My sister Dorothy had long stopped patronizing PAL. Instead, she would much rather pay the price difference to fly her sons to visit her in Singapore via Singapore Airlines. She told me how a big cost-conscious multi-national firm had abandoned the idea of taking the cheaper PAL flights because the inefficiencies ended up more expensive in the long run.

In one of my businesses, I deal with visiting executives from major studios like Warner Bros., Sony Columbia, Fox, Universal – and all of them avoid flying PAL, even if PAL happens to offer more favorable schedules and prices. PAL lives up to its reputation as the Plane Always Late with delays now seemingly the rule rather than the exception. Our inbound and outbound journeys via this national carrier both suffered delays with the outbound lasting more than three hours. A Party-List Representative leaving for Japan on the same day we were leaving found his PAL flight cancelled. From the woeful stories of our family and friends alone, you can actually put up a website to accommodate passenger nightmares with PAL.

On the way home from the airport, that experience wiped out all the pleasant memories of our Singapore family reunion and I could not help mulling over these thoughts:

1. Why should I continue to patronize PAL? Why should I patronize an airline that cannot even provide the most basic of services that I saw other airlines extend with no hitch whatsoever? Should I ever again entrust my particular condition to an airline such as PAL that seems to find it particularly difficult to attend to special needs of customers like me?

2. I know from the history of aircraft tragedies that even the airplanes of world class airlines had been downed by a single worn out bolt or wire. If PAL cannot even minister to the simple and most basic problem of coordinating the whereabouts of a disabled passenger’s personal wheelchair, what assurance do I have that PAL is capable of the more difficult task of proper aircraft maintenance?

3. What assurance do I have that the attitude of that PAL ground stewardess – inappropriately referred to as “customer service assistant” – is not reflective of the corporate culture of PAL? It was an attitude that had no place in a service organization and had absolutely no justification especially considering the circumstances. We all know that PAL has been having union problems. Just a few years ago, they were all over the headlines because of their pilots’ and rank and file strikes. Even if only a minority of PAL pilots and mechanics has that same attitude, then PAL is a disaster waiting to happen.

4. We know that Lucio Tan, PAL owner, is under fire for tax evasion with his Fortune Tobacco Empire. Without passing judgment on his case, why should I take the risk of the possibility that PAL may, in some way, also be avoiding maintenance SOPs or expensive-to-adopt safety procedures?

I have had all the opportunities – and these opportunities exist to this day – to live overseas where I can be spared of third world inconveniences and the stink of a corrupt government. But I chose to stay and I chose to do my bit to get the truth out – the kind of truth that is meant to empower and set people free. This is my country for better or for worse.

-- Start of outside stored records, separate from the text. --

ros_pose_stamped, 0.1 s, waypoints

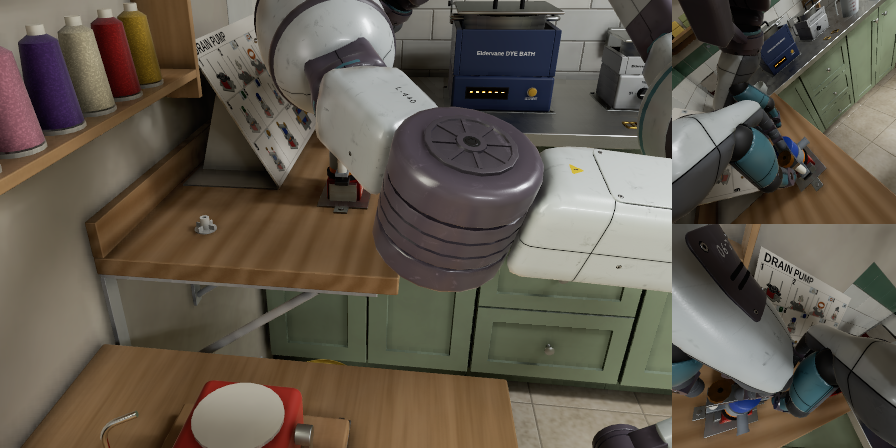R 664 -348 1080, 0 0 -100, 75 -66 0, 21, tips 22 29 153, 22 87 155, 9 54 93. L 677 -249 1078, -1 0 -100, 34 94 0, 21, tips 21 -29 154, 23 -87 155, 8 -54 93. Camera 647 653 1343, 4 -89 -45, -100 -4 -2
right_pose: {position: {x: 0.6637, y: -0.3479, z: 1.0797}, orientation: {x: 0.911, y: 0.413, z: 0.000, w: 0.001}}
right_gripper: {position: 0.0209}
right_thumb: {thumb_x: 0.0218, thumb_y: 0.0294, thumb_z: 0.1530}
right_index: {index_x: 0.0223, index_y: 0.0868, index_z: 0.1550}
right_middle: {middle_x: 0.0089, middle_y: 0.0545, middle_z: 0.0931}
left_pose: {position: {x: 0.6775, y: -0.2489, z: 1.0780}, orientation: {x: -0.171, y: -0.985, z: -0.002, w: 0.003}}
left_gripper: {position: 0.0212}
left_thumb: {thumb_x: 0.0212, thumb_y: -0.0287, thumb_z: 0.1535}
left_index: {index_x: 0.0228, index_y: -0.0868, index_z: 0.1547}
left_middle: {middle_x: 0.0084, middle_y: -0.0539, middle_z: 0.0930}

But I do not have to live with Philippine Airlines. I do not have to endure and suffer their inefficiencies and their attitude. I do not even have to live with their so-called lower prices because now, with options like Tiger Air, there are much cheaper airfares with more reliable airline operators who can get you to your destination – alive and on time!

My family and I have had our fill of nightmares flying with PAL. The same goes to the many, many others we know whose own sad tales have remained undocumented. But the biggest tragedy of all is that the name Philippines is emblazoned on every aircraft that PAL flies. As a marketing professional, I know that that it is sheer folly to use your highly valued brand name on a product known to many people as a lemon.

The mismanagement of PAL may be but a microcosm of our country’s state of mismanagement. But as a Filipino, I shall henceforth refuse to patronize an airline that shames the Filipino’s dream to strive for respect and honor in a world that has become viciously tough and competitive.